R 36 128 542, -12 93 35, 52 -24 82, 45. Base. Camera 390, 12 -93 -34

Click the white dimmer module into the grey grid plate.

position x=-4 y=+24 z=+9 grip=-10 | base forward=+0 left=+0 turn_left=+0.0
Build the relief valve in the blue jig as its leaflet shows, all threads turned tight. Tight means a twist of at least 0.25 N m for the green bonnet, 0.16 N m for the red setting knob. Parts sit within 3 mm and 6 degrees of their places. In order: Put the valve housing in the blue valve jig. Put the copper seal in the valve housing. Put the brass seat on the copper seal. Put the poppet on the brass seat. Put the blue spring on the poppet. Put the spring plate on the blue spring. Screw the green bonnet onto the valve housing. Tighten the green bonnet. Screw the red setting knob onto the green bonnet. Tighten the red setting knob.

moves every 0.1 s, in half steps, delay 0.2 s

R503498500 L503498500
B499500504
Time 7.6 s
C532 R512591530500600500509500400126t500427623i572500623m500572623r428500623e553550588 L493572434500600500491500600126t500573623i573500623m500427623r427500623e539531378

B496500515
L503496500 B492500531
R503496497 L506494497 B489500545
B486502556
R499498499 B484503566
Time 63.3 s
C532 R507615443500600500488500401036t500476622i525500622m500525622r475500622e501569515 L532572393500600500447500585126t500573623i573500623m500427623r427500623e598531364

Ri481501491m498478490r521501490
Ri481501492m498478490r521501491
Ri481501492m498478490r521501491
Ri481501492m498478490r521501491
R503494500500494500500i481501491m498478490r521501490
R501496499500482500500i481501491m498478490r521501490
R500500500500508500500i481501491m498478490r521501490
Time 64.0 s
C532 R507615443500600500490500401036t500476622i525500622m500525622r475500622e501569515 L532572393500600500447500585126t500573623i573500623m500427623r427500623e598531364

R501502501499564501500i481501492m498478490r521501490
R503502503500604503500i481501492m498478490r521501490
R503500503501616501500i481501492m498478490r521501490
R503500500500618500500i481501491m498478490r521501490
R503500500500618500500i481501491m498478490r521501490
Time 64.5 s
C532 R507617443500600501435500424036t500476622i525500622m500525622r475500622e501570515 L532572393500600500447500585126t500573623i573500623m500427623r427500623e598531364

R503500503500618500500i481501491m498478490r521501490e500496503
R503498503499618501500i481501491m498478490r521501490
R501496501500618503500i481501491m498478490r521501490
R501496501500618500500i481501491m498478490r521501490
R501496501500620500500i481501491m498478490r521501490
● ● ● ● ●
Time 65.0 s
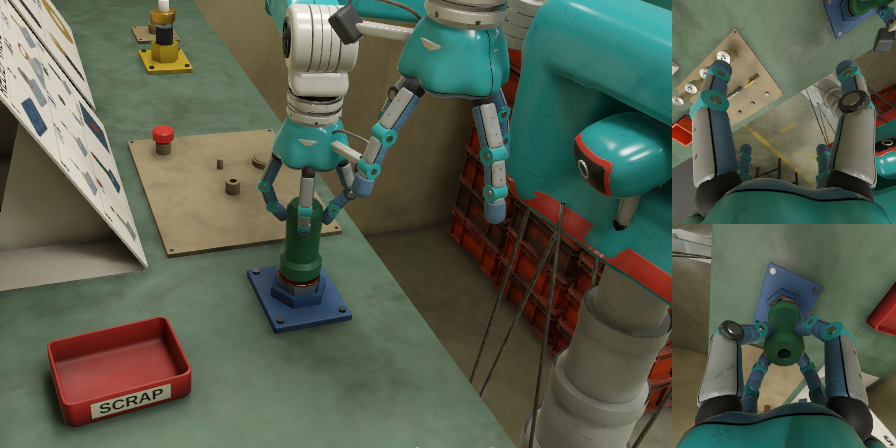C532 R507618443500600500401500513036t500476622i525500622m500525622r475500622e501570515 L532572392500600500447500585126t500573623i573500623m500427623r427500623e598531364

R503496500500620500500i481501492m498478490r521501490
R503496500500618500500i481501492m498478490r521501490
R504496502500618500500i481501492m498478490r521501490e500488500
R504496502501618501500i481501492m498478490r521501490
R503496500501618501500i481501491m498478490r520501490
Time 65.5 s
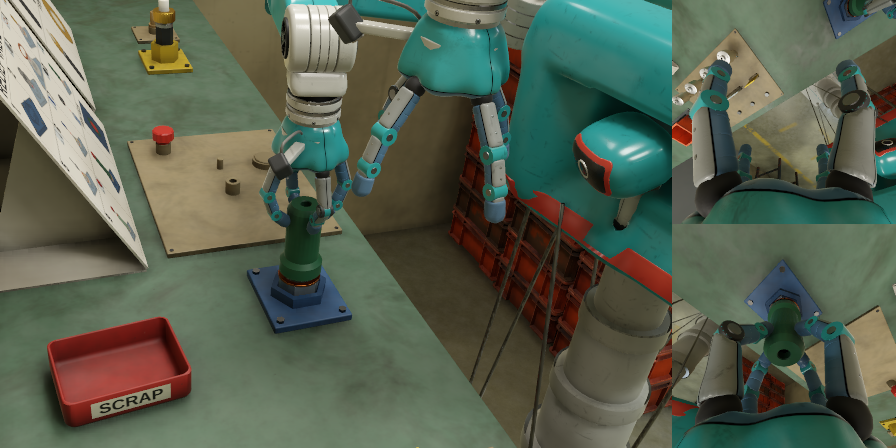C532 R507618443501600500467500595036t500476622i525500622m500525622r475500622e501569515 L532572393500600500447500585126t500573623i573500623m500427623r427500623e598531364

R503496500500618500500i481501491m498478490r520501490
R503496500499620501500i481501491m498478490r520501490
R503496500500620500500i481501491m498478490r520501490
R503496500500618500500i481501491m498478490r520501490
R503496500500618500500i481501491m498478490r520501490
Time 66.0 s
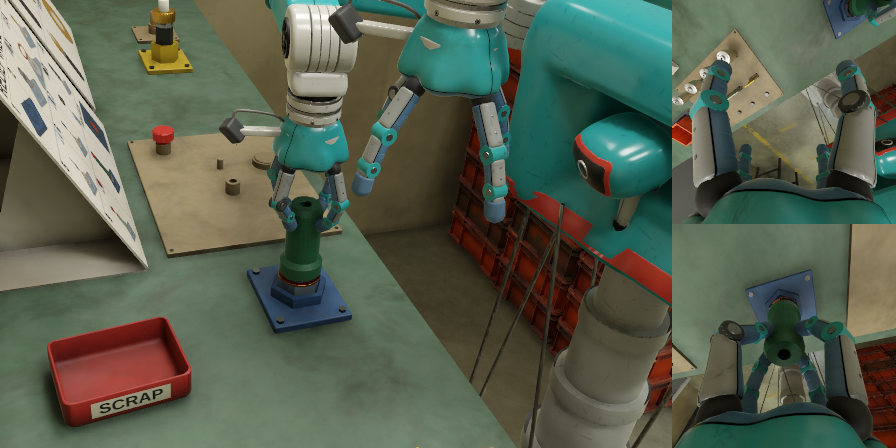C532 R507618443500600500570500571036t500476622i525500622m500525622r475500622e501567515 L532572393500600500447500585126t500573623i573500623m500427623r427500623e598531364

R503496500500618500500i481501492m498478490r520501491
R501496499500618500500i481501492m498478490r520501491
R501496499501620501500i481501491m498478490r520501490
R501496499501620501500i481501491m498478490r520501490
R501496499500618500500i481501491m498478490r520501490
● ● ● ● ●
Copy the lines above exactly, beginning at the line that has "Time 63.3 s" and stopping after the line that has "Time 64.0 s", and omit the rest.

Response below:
Time 63.3 s
C532 R507615443500600500488500401036t500476622i525500622m500525622r475500622e501569515 L532572393500600500447500585126t500573623i573500623m500427623r427500623e598531364

Ri481501491m498478490r521501490
Ri481501492m498478490r521501491
Ri481501492m498478490r521501491
Ri481501492m498478490r521501491
R503494500500494500500i481501491m498478490r521501490
R501496499500482500500i481501491m498478490r521501490
R500500500500508500500i481501491m498478490r521501490
Time 64.0 s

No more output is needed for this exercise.